Health Information Equity
UVA Law Faculty Affiliations
Whatever the shape of the information network, collection imposes special burdens on the patients who are the subject of the information and who form the data pool for queries and analytics. Data storage, transfer, and queries create privacy risks: “No security measures…can ever completely safeguard against…release…or inappropriate use.” Patients therefore face actual or feared employment or insurance discrimination, reputational loss, or identity theft. Many patients also believe they have a claim to their information, of which collection deprives them. They may find research projects repugnant to their moral or religious beliefs, and appear to suffer dignitary harm when their information is used without their consent, whether identified or deidentified.

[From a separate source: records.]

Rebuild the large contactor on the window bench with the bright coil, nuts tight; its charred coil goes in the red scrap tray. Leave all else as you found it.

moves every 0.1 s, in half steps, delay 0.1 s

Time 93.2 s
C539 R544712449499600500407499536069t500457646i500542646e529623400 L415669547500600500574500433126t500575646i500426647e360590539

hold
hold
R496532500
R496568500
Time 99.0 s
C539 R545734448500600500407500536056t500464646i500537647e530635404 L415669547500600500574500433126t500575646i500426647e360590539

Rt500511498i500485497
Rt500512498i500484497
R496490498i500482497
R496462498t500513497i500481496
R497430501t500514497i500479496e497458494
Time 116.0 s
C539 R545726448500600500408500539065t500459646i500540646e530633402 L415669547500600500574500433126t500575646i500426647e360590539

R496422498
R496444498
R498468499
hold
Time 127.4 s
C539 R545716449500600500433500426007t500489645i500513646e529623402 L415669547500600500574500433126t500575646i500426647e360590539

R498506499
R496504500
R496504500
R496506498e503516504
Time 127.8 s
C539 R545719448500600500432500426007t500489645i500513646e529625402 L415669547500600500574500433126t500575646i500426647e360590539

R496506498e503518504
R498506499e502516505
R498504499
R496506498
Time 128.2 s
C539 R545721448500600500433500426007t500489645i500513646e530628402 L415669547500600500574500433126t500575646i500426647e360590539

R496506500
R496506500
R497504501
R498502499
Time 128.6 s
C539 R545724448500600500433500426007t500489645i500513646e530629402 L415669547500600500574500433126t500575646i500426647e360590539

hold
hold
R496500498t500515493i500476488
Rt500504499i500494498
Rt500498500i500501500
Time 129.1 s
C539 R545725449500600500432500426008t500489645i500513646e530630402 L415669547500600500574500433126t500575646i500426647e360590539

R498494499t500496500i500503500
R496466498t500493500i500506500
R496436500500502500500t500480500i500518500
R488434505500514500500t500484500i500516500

The key problem is this: increasingly, these burdens are being placed on individuals who enjoy less social welfare, by focusing information collection efforts on those groups. Government programs aim to enhance data collection from these groups; by law, this data are available for public research to make the secondary research breakthroughs current medicine is based upon. By contrast, those with higher levels of welfare can keep their information from the communal pot, although they are well-position to reap health benefits as the learning health system gets off the ground.
This Article argues that burdens should be distributed in a just manner. This entails taking into account the social welfare of the individual patient where possible when imposing on them information burdens and distributing information benefits. In concrete terms, this would require altering the points at which we collect information, focusing less on public benefit programs like Medicare and Medicaid, and looking to other sources such as wearable devices and wellness programs. It would also require us to alter research methods by broadening and where possible shifting the data pool that is queried or distributed for research. And it involves ensuring that benefits in the form of clinical decision support and smart devices that learn from iterative algorithms are accessible and used by the care providers of worse off populations.